Quando Roger uscì dal bagno con addosso solo i pantaloni del pigiama e in mano parrucca e i vestiti, si ritrovò davanti l'amico, lapidario mentre lo guardava severo con le braccia incrociate sul petto.

-Non ti aspettare un racconto dettagliato come il tuo.- dichiarò buttando i vestiti su una sedia. Stava per parlare di nuovo, per esternare – finalmente – le preoccupazioni che lo avevano attanagliato tutta la sera. Ma venne preceduto:

-Sei ingiusto!-

-Non te l'ho chiesto io di raccontarmi di Jim!-

-Te l'ho raccontato perché sei il mio migliore amico!-

-Fred, non farmela pesare! Sono stanco morto e vorrei solo andare a dormire...-

-Non hai già dormito abbastanza questo pomeriggio?-

Roger abbassò lo sguardo e, per sbaglio, gli sfuggì un sorriso ripensando al fatto che Brian al posto di svegliarlo lo avesse continuato ad accarezzare come aveva cominciato a fare quando era ancora sveglio.

-Oh mio dio!- sussurrò Freddie. -Stai sorridendo! Che ti ha fatto quest'uomo? Se prima mi sarebbe bastato un racconto approssimativo adesso voglio un dettagliato resoconto! Dettagliato! Mi sono spiegato?-

-Fred! Abbiamo cose più importanti a cui pensare!- e prima che l'amico potesse ribattere tirò fuori dalla giacca che aveva indossato durante il pomeriggio il foglio che aveva strappato dal giornale di Brian e, aprendolo, glielo porse. -Lo riconosci?- domandò alludendo alla foto che occupava gran parte della pagina.

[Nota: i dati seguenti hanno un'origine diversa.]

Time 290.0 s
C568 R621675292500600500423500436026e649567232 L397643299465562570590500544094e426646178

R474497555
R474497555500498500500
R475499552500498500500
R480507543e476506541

L'espressione di Freddie era inevitabilmente tornata seria, ogni sprazzo di divertimento morto nell'istante in cui aveva preso in mano quel foglio di carta: -Se lo riconosco? Questo stronzo ci ha quasi arrestato tre volte. Senza contare l'ultima retata dopo la quale siamo scappati qui...-

-Hai letto almeno le prime righe? Viene qui. A Miami. Domani. Non so per quale cazzo di motivo, ma viene qui.-

-Non può sapere che siamo qui.-

-Non lo so...- sussurrò Roger, finendo di indossare il pigiama e, rifugiandosi sotto le coperte, lanciò uno sguardo preoccupato a Freddie, che stava ancora finendo di leggere l'articolo.

-Forse non sta cercando noi. Avrebbero diramato un mandato di cattura immagino... non facciamoci prendere dal panico.- disse quest'ultimo cercando di essere convincente e, da un certo punto di vista, la sua voce rincuorò Roger che sistemò meglio il cuscino sotto la propria testa.

-Quattro volte?- domandò dopo qualche istante di silenzio. -Ci ha quasi arrestato quattro volte? Contando quel locale dietro l'impresa di pompe funebri?-

-Beh, si... e quella volta al Rainbow ci sarebbe anche riuscito per davvero! Ti ricordi? È stato un miracolo...-

Roger se lo ricordava bene: non aveva chiuso occhio pensandoci... le immagini erano ancora così vivide nella sua mente. Non era successo niente di diverso da solito, in realtà: quando la polizia era improvvisamente entrata nel locale suscitando grida di sorpresa e di paura, lui e Freddie avevano recuperato i loro strumenti ed erano scappati passando dall'uscita secondaria.
Era pieno inverno e la pioggia che era caduta durante la serata aveva lasciato sul marciapiede uno strato umido che si era rapidamente trasformato in ghiaccio: i due musicisti erano scivolati un paio di volte, aggrappandosi l'uno all'altro per non cadere. Era stata l'ennesima perdita di equilibrio a salvarli: Freddie si era fermato per sorreggere il più piccolo prima che rovinasse in terra mentre stava per voltare l'angolo, dietro al quale sarebbero andati a sbattere contro uno degli uomini che controllava la strada proprio nel caso in cui qualcuno tentasse una rocambolesca fuga. Era alto e, fortunatamente, in quel momento dava loro la schiena: così come erano arrivati fino a lì si erano girati e si erano allontanati nella direzione opposta il più velocemente possibile, compatibilmente con la difficoltà del rimanere in equilibrio sul ghiaccio. Avevano appena girato l'angolo opposto quando, sporgendosi appena per controllare, videro quell'uomo imboccare la strada a grandi falcate. A quella vista avevano deciso di tagliare definitivamente la corda.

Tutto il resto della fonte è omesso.